Two repos. hitonet/hito-2b is safetensors for Transformers. hitonet/hito-2b-GGUF is for Ollama, llama.cpp, and LM Studio. Ollama pulls straight from Hugging Face, so you just pick a quantization tag:

# Recommended default (1.4 GB, Q5_K_M)
ollama run hf.co/hitonet/hito-2b-GGUF:Q5_K_M

# Smaller if you need it (1.2 GB, Q4_K_M)
ollama run hf.co/hitonet/hito-2b-GGUF:Q4_K_M

# Near lossless (1.9 GB, Q8_0)
ollama run hf.co/hitonet/hito-2b-GGUF:Q8_0

Also available: F16 (3.6 GB, lossless), Q6_K (1.5 GB), Q2_K (924 MB), and TQ1_0 (687 MB, ternary, research only).

Or hit the hosted API at platform.hitonet.com if you just want to try it without running anything locally.

Why this approach

The industry default is: make the model bigger. 2B not enough? Train a 7B. Not enough? 70B. The compute bill keeps growing and the gains keep shrinking.

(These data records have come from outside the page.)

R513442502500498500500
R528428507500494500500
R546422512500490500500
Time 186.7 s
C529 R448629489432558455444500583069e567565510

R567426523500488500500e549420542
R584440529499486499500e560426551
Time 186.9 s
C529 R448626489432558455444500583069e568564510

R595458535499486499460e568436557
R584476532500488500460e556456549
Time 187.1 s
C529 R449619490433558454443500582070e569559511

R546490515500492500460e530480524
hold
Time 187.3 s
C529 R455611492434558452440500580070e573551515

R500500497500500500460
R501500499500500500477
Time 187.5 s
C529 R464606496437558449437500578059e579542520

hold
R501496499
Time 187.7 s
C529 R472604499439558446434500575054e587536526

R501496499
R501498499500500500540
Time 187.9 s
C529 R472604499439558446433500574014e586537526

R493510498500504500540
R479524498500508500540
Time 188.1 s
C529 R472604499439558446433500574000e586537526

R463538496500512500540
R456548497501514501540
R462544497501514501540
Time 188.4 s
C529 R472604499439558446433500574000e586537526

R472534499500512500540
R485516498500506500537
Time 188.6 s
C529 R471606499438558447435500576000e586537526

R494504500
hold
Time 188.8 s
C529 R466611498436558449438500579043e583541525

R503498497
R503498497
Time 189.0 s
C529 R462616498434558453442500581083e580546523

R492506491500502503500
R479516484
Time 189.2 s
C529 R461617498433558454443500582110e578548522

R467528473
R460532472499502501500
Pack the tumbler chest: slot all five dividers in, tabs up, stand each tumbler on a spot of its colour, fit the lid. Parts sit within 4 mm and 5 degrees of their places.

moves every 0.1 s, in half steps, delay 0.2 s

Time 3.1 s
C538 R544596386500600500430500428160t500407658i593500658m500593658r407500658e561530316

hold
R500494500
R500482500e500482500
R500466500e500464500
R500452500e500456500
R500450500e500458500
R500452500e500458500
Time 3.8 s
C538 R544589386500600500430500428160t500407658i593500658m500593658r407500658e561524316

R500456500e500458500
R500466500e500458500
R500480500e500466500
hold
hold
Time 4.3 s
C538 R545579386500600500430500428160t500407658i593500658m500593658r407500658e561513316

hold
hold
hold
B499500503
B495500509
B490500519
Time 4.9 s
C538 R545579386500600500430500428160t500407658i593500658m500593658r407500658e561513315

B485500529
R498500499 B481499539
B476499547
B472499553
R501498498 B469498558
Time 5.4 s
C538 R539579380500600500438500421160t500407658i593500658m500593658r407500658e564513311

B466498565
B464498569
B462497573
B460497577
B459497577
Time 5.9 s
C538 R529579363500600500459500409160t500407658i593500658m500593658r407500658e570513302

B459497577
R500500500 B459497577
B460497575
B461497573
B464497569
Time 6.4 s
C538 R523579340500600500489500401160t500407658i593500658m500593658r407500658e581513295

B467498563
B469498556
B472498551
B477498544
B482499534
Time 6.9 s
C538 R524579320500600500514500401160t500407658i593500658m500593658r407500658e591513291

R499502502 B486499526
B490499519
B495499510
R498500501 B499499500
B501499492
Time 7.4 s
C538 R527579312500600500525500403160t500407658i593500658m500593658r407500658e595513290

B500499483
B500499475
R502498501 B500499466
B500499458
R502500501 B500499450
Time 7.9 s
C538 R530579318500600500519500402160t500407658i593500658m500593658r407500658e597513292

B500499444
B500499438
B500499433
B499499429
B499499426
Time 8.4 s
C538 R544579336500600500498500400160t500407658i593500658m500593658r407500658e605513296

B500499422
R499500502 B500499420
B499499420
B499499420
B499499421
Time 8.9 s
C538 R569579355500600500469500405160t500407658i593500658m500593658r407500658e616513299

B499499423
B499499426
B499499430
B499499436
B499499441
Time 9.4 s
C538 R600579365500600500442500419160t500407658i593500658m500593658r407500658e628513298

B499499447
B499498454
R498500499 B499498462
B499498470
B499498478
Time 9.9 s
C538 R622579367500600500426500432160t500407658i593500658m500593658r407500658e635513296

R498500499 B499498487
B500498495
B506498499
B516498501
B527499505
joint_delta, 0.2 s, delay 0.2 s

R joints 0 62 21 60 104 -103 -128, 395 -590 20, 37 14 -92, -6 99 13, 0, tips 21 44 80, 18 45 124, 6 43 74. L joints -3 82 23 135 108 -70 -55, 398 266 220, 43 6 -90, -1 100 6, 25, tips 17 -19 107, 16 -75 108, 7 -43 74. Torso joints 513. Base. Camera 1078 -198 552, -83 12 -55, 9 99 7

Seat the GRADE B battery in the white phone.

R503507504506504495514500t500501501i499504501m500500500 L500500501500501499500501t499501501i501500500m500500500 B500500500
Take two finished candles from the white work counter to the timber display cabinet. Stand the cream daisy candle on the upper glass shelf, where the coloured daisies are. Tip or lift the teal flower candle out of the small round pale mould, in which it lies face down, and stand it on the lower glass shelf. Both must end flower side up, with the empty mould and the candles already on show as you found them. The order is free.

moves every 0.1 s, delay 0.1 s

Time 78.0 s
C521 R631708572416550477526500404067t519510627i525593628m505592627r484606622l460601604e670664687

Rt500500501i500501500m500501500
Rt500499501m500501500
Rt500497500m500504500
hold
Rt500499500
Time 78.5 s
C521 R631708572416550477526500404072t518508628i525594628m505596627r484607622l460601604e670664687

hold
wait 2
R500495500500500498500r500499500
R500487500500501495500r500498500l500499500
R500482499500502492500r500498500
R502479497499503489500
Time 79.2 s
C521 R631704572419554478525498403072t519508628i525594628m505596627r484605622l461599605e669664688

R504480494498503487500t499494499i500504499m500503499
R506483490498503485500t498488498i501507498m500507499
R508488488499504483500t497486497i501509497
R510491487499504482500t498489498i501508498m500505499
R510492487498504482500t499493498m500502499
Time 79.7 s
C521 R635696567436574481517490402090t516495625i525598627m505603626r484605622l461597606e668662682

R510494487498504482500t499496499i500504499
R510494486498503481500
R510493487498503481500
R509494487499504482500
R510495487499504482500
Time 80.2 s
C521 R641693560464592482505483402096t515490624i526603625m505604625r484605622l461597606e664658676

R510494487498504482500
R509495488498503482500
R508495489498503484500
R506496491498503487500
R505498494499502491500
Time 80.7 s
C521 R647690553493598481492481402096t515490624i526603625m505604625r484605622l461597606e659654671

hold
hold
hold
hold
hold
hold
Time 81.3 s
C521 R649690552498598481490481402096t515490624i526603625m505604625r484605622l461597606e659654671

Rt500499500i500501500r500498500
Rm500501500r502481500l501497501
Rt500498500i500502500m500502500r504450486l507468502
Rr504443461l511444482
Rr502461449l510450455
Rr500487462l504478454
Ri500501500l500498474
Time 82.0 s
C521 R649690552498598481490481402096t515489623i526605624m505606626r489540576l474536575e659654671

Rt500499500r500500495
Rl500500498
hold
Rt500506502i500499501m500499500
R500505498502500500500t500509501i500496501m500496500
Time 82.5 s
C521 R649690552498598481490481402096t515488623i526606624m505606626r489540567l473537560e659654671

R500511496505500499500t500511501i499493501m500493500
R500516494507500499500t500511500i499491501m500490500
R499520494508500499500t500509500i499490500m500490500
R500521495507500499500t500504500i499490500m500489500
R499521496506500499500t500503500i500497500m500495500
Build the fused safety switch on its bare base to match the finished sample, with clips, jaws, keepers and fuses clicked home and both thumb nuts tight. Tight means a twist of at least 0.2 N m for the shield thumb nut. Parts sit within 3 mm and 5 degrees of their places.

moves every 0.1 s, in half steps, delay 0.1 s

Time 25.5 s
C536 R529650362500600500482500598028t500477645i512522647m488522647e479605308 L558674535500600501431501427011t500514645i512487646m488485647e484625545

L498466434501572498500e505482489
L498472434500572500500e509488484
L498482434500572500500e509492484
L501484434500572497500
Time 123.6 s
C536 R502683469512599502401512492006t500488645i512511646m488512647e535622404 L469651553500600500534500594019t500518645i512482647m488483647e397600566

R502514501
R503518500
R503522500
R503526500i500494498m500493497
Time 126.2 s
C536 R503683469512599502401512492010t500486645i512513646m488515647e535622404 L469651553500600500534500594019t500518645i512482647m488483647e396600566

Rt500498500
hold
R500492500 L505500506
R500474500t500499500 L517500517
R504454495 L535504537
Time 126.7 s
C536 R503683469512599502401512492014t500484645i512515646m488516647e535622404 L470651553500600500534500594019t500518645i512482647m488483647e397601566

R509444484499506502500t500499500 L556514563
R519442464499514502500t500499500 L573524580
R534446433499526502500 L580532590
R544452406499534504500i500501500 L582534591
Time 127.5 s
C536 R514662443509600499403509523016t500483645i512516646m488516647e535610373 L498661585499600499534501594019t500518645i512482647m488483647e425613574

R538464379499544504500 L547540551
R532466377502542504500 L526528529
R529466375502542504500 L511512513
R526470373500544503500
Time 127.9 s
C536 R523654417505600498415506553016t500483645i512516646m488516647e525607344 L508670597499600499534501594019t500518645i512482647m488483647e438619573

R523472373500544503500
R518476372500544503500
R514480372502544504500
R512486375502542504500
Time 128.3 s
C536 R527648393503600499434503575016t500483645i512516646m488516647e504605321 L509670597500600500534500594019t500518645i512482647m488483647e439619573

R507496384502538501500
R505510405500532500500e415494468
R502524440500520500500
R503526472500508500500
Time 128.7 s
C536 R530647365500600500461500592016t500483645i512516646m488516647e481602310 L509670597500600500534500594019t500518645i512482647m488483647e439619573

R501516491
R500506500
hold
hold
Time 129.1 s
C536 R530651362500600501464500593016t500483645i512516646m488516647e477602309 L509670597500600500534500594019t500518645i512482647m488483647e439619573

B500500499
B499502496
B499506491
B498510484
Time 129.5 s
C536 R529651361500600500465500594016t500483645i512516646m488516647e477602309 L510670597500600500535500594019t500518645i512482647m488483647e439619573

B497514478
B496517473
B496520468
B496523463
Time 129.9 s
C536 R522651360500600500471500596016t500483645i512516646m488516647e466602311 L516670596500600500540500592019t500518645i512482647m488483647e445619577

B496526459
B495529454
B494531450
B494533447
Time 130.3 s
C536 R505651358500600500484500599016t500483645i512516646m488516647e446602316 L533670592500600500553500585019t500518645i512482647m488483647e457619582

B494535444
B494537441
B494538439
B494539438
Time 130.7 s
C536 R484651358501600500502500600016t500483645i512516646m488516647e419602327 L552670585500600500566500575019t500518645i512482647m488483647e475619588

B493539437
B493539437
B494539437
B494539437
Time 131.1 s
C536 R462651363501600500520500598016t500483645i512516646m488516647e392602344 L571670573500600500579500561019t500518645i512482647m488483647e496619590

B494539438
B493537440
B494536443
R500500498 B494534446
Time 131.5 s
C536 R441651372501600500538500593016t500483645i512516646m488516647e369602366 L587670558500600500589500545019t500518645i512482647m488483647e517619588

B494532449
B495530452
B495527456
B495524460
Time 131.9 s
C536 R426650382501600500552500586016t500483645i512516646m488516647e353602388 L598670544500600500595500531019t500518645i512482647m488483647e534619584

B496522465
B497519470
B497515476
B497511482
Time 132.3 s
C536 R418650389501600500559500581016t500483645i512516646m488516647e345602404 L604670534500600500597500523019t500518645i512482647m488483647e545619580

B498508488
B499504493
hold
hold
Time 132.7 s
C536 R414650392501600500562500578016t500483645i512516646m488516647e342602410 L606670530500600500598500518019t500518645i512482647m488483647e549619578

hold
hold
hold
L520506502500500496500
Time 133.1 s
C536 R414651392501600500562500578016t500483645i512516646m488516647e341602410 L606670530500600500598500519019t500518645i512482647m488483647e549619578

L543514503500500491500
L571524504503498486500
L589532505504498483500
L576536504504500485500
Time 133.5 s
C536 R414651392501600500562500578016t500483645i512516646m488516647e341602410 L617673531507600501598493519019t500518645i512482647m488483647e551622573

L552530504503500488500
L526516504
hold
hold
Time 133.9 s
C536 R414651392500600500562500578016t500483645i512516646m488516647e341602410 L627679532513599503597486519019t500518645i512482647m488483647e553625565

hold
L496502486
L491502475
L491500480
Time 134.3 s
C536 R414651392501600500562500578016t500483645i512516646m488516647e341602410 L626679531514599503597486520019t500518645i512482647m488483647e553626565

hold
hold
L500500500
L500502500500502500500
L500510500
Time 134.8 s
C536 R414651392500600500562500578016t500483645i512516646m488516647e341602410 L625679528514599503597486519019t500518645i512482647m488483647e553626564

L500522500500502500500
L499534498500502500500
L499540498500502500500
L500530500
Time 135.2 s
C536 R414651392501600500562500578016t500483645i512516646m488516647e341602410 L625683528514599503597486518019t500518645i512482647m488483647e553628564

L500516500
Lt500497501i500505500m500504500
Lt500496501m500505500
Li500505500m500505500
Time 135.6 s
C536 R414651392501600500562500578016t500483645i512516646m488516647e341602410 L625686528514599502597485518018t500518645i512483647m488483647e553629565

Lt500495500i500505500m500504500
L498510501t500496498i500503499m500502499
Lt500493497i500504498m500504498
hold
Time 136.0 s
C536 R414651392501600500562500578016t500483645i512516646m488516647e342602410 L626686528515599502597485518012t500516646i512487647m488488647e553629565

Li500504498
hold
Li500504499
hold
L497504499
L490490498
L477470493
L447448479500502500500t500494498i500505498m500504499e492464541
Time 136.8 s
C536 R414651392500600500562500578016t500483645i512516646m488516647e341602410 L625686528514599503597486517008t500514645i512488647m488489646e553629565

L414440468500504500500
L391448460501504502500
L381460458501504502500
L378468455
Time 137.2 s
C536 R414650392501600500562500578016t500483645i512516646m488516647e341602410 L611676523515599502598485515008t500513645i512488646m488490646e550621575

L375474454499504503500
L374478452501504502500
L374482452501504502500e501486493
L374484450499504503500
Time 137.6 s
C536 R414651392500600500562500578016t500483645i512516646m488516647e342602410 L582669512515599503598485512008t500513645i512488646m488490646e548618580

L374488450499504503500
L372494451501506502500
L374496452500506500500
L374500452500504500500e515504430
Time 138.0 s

Structured reasoning is the alternative nobody wants to do because it's harder than scaling. You have to actually design the thinking process. You have to pick which cognitive moves matter, how they nest, how they constrain generation. You have to train the model to use the structure instead of drifting around it. Most teams would rather rent another cluster.

A 2B model that reasons beats a 7B model that doesn't. Hito 2B is what happens when you treat reasoning as an engineering problem instead of an emergent property you hope shows up at scale.

The weights are free for personal and research use. Commercial use needs a license. Everything you need is on the model card.